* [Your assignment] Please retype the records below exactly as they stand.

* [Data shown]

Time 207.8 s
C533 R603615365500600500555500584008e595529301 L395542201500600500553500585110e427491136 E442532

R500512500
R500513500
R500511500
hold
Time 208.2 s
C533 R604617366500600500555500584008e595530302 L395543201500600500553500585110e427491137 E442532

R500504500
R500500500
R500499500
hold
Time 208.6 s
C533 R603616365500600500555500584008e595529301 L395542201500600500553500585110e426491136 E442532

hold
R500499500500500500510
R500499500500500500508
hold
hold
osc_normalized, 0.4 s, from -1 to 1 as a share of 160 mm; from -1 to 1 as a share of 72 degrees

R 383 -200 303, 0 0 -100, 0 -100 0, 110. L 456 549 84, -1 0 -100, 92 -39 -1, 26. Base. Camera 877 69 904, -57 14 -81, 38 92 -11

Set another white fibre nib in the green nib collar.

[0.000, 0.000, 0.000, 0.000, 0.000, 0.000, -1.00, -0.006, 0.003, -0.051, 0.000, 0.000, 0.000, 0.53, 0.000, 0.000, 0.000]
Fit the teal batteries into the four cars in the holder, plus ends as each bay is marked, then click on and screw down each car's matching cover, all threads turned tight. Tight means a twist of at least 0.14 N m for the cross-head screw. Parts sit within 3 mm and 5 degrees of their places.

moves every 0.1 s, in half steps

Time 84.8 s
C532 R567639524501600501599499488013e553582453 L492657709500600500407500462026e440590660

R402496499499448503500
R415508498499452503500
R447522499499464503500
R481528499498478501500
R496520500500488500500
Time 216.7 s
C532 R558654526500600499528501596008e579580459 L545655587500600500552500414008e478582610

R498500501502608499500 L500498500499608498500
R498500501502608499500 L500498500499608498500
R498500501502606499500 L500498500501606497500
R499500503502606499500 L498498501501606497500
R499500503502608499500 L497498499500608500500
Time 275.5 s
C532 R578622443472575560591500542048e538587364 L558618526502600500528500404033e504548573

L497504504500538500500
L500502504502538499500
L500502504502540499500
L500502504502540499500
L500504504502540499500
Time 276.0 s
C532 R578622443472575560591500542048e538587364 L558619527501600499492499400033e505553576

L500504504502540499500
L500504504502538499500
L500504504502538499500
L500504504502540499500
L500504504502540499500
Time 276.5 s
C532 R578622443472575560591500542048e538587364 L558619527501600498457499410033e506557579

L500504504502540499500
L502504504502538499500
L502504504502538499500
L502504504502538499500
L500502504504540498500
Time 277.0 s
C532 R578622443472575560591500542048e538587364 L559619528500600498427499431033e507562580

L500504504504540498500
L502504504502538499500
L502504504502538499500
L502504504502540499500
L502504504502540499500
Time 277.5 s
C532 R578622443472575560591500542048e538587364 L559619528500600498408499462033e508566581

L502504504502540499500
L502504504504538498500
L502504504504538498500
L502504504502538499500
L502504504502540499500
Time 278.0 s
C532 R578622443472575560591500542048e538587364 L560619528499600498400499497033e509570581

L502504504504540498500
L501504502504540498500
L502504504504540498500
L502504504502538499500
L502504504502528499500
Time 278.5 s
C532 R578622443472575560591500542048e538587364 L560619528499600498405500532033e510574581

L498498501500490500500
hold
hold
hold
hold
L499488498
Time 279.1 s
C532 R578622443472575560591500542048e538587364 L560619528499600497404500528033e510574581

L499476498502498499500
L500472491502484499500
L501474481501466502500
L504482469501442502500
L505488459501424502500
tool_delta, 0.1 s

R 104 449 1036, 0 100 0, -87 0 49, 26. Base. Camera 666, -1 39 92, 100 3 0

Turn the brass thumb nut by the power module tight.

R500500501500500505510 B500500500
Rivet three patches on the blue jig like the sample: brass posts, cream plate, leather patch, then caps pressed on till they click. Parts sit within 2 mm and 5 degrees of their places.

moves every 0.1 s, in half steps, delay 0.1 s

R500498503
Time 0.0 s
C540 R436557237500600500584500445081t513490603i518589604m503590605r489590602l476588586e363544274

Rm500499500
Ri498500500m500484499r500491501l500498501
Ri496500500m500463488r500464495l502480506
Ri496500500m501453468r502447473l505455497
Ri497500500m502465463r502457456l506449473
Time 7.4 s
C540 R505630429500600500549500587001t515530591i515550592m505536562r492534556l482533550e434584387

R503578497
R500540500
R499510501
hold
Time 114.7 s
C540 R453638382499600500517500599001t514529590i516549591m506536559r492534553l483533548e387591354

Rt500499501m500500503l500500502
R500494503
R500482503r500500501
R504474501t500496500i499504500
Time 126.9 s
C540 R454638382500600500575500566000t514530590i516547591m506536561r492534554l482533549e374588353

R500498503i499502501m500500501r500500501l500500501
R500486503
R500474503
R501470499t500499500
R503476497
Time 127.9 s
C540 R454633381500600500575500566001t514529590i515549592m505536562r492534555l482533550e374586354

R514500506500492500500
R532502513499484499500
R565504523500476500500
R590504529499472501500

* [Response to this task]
Time 207.8 s
C533 R603615365500600500555500584008e595529301 L395542201500600500553500585110e427491136 E442532

R500512500
R500513500
R500511500
hold
Time 208.2 s
C533 R604617366500600500555500584008e595530302 L395543201500600500553500585110e427491137 E442532

R500504500
R500500500
R500499500
hold
Time 208.6 s
C533 R603616365500600500555500584008e595529301 L395542201500600500553500585110e426491136 E442532

hold
R500499500500500500510
R500499500500500500508
hold
hold
osc_normalized, 0.4 s, from -1 to 1 as a share of 160 mm; from -1 to 1 as a share of 72 degrees

R 383 -200 303, 0 0 -100, 0 -100 0, 110. L 456 549 84, -1 0 -100, 92 -39 -1, 26. Base. Camera 877 69 904, -57 14 -81, 38 92 -11

Set another white fibre nib in the green nib collar.

[0.000, 0.000, 0.000, 0.000, 0.000, 0.000, -1.00, -0.006, 0.003, -0.051, 0.000, 0.000, 0.000, 0.53, 0.000, 0.000, 0.000]
Fit the teal batteries into the four cars in the holder, plus ends as each bay is marked, then click on and screw down each car's matching cover, all threads turned tight. Tight means a twist of at least 0.14 N m for the cross-head screw. Parts sit within 3 mm and 5 degrees of their places.

moves every 0.1 s, in half steps

Time 84.8 s
C532 R567639524501600501599499488013e553582453 L492657709500600500407500462026e440590660

R402496499499448503500
R415508498499452503500
R447522499499464503500
R481528499498478501500
R496520500500488500500
Time 216.7 s
C532 R558654526500600499528501596008e579580459 L545655587500600500552500414008e478582610

R498500501502608499500 L500498500499608498500
R498500501502608499500 L500498500499608498500
R498500501502606499500 L500498500501606497500
R499500503502606499500 L498498501501606497500
R499500503502608499500 L497498499500608500500
Time 275.5 s
C532 R578622443472575560591500542048e538587364 L558618526502600500528500404033e504548573

L497504504500538500500
L500502504502538499500
L500502504502540499500
L500502504502540499500
L500504504502540499500
Time 276.0 s
C532 R578622443472575560591500542048e538587364 L558619527501600499492499400033e505553576

L500504504502540499500
L500504504502538499500
L500504504502538499500
L500504504502540499500
L500504504502540499500
Time 276.5 s
C532 R578622443472575560591500542048e538587364 L558619527501600498457499410033e506557579

L500504504502540499500
L502504504502538499500
L502504504502538499500
L502504504502538499500
L500502504504540498500
Time 277.0 s
C532 R578622443472575560591500542048e538587364 L559619528500600498427499431033e507562580

L500504504504540498500
L502504504502538499500
L502504504502538499500
L502504504502540499500
L502504504502540499500
Time 277.5 s
C532 R578622443472575560591500542048e538587364 L559619528500600498408499462033e508566581

L502504504502540499500
L502504504504538498500
L502504504504538498500
L502504504502538499500
L502504504502540499500
Time 278.0 s
C532 R578622443472575560591500542048e538587364 L560619528499600498400499497033e509570581

L502504504504540498500
L501504502504540498500
L502504504504540498500
L502504504502538499500
L502504504502528499500
Time 278.5 s
C532 R578622443472575560591500542048e538587364 L560619528499600498405500532033e510574581

L498498501500490500500
hold
hold
hold
hold
L499488498
Time 279.1 s
C532 R578622443472575560591500542048e538587364 L560619528499600497404500528033e510574581

L499476498502498499500
L500472491502484499500
L501474481501466502500
L504482469501442502500
L505488459501424502500
tool_delta, 0.1 s

R 104 449 1036, 0 100 0, -87 0 49, 26. Base. Camera 666, -1 39 92, 100 3 0

Turn the brass thumb nut by the power module tight.

R500500501500500505510 B500500500
Rivet three patches on the blue jig like the sample: brass posts, cream plate, leather patch, then caps pressed on till they click. Parts sit within 2 mm and 5 degrees of their places.

moves every 0.1 s, in half steps, delay 0.1 s

R500498503
Time 0.0 s
C540 R436557237500600500584500445081t513490603i518589604m503590605r489590602l476588586e363544274

Rm500499500
Ri498500500m500484499r500491501l500498501
Ri496500500m500463488r500464495l502480506
Ri496500500m501453468r502447473l505455497
Ri497500500m502465463r502457456l506449473
Time 7.4 s
C540 R505630429500600500549500587001t515530591i515550592m505536562r492534556l482533550e434584387

R503578497
R500540500
R499510501
hold
Time 114.7 s
C540 R453638382499600500517500599001t514529590i516549591m506536559r492534553l483533548e387591354

Rt500499501m500500503l500500502
R500494503
R500482503r500500501
R504474501t500496500i499504500
Time 126.9 s
C540 R454638382500600500575500566000t514530590i516547591m506536561r492534554l482533549e374588353

R500498503i499502501m500500501r500500501l500500501
R500486503
R500474503
R501470499t500499500
R503476497
Time 127.9 s
C540 R454633381500600500575500566001t514529590i515549592m505536562r492534555l482533550e374586354

R514500506500492500500
R532502513499484499500
R565504523500476500500
R590504529499472501500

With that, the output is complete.